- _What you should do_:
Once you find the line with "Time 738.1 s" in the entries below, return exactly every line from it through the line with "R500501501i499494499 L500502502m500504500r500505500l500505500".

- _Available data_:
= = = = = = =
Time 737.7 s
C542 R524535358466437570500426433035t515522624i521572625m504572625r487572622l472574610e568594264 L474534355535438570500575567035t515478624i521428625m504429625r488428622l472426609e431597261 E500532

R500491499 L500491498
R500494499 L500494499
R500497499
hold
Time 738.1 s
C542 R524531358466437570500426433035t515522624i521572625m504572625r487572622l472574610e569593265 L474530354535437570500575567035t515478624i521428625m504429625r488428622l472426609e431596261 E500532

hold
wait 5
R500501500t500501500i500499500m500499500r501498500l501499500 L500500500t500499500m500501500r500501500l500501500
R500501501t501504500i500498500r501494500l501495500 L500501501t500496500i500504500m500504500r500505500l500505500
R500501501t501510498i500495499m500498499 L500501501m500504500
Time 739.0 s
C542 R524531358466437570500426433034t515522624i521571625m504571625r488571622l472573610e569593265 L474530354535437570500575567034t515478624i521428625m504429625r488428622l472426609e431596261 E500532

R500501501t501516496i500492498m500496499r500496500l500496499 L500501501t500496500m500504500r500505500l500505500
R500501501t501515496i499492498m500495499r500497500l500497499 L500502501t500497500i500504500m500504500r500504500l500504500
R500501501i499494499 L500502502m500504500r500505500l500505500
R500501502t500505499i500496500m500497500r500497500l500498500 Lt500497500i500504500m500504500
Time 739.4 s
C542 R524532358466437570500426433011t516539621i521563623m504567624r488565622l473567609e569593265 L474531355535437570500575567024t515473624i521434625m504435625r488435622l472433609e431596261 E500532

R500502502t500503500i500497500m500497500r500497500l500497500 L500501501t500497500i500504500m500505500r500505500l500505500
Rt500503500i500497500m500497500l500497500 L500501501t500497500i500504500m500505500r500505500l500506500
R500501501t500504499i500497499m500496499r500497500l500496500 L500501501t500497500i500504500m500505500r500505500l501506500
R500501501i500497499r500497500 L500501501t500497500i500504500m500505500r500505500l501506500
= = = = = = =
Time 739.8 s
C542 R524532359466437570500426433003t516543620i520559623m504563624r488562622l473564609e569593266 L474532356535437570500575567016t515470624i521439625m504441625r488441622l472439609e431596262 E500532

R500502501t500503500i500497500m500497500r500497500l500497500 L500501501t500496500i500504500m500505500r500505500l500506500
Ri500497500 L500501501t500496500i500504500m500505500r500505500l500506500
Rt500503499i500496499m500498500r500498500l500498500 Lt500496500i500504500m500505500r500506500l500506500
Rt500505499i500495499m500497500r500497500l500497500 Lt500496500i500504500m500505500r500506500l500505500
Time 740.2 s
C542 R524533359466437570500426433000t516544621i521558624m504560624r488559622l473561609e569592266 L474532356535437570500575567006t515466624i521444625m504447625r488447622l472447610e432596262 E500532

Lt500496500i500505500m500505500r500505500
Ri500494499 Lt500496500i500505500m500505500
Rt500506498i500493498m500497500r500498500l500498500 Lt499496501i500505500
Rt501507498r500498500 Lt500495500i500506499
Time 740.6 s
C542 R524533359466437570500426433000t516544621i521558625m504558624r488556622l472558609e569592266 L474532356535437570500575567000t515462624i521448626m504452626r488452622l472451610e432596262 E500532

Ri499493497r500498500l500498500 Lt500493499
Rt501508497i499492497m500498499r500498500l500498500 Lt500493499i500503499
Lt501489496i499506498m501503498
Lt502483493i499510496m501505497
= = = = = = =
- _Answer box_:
Time 738.1 s
C542 R524531358466437570500426433035t515522624i521572625m504572625r487572622l472574610e569593265 L474530354535437570500575567035t515478624i521428625m504429625r488428622l472426609e431596261 E500532

hold
wait 5
R500501500t500501500i500499500m500499500r501498500l501499500 L500500500t500499500m500501500r500501500l500501500
R500501501t501504500i500498500r501494500l501495500 L500501501t500496500i500504500m500504500r500505500l500505500
R500501501t501510498i500495499m500498499 L500501501m500504500
Time 739.0 s
C542 R524531358466437570500426433034t515522624i521571625m504571625r488571622l472573610e569593265 L474530354535437570500575567034t515478624i521428625m504429625r488428622l472426609e431596261 E500532

R500501501t501516496i500492498m500496499r500496500l500496499 L500501501t500496500m500504500r500505500l500505500
R500501501t501515496i499492498m500495499r500497500l500497499 L500502501t500497500i500504500m500504500r500504500l500504500
R500501501i499494499 L500502502m500504500r500505500l500505500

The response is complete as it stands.